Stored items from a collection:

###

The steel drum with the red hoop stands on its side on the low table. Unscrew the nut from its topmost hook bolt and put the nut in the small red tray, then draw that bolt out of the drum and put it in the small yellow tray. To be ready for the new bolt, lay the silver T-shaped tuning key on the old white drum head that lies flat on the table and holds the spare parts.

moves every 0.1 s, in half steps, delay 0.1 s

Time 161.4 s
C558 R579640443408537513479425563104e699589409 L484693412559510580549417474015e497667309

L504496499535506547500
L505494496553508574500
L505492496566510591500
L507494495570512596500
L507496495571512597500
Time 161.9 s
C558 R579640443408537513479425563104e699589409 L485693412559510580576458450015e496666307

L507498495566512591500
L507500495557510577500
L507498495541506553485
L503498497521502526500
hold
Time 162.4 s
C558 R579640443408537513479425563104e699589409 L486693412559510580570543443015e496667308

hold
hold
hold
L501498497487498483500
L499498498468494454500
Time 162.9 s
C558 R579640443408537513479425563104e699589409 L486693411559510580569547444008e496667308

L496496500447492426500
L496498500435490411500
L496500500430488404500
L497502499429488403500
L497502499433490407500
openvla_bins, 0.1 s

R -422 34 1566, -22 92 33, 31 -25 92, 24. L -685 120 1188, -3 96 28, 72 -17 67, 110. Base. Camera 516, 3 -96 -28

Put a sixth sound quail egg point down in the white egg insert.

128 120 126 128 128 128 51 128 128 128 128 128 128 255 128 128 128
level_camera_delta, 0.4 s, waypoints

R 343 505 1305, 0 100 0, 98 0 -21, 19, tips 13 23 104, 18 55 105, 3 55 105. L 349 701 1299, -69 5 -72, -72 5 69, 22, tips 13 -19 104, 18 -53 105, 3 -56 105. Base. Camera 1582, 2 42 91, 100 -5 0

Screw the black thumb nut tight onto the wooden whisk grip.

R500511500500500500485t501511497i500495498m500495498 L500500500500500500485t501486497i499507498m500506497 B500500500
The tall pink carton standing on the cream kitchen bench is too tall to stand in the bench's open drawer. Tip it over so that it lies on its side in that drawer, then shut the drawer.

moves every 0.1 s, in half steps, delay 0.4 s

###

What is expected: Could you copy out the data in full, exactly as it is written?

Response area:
The steel drum with the red hoop stands on its side on the low table. Unscrew the nut from its topmost hook bolt and put the nut in the small red tray, then draw that bolt out of the drum and put it in the small yellow tray. To be ready for the new bolt, lay the silver T-shaped tuning key on the old white drum head that lies flat on the table and holds the spare parts.

moves every 0.1 s, in half steps, delay 0.1 s

Time 161.4 s
C558 R579640443408537513479425563104e699589409 L484693412559510580549417474015e497667309

L504496499535506547500
L505494496553508574500
L505492496566510591500
L507494495570512596500
L507496495571512597500
Time 161.9 s
C558 R579640443408537513479425563104e699589409 L485693412559510580576458450015e496666307

L507498495566512591500
L507500495557510577500
L507498495541506553485
L503498497521502526500
hold
Time 162.4 s
C558 R579640443408537513479425563104e699589409 L486693412559510580570543443015e496667308

hold
hold
hold
L501498497487498483500
L499498498468494454500
Time 162.9 s
C558 R579640443408537513479425563104e699589409 L486693411559510580569547444008e496667308

L496496500447492426500
L496498500435490411500
L496500500430488404500
L497502499429488403500
L497502499433490407500
openvla_bins, 0.1 s

R -422 34 1566, -22 92 33, 31 -25 92, 24. L -685 120 1188, -3 96 28, 72 -17 67, 110. Base. Camera 516, 3 -96 -28

Put a sixth sound quail egg point down in the white egg insert.

128 120 126 128 128 128 51 128 128 128 128 128 128 255 128 128 128
level_camera_delta, 0.4 s, waypoints

R 343 505 1305, 0 100 0, 98 0 -21, 19, tips 13 23 104, 18 55 105, 3 55 105. L 349 701 1299, -69 5 -72, -72 5 69, 22, tips 13 -19 104, 18 -53 105, 3 -56 105. Base. Camera 1582, 2 42 91, 100 -5 0

Screw the black thumb nut tight onto the wooden whisk grip.

R500511500500500500485t501511497i500495498m500495498 L500500500500500500485t501486497i499507498m500506497 B500500500
The tall pink carton standing on the cream kitchen bench is too tall to stand in the bench's open drawer. Tip it over so that it lies on its side in that drawer, then shut the drawer.

moves every 0.1 s, in half steps, delay 0.4 s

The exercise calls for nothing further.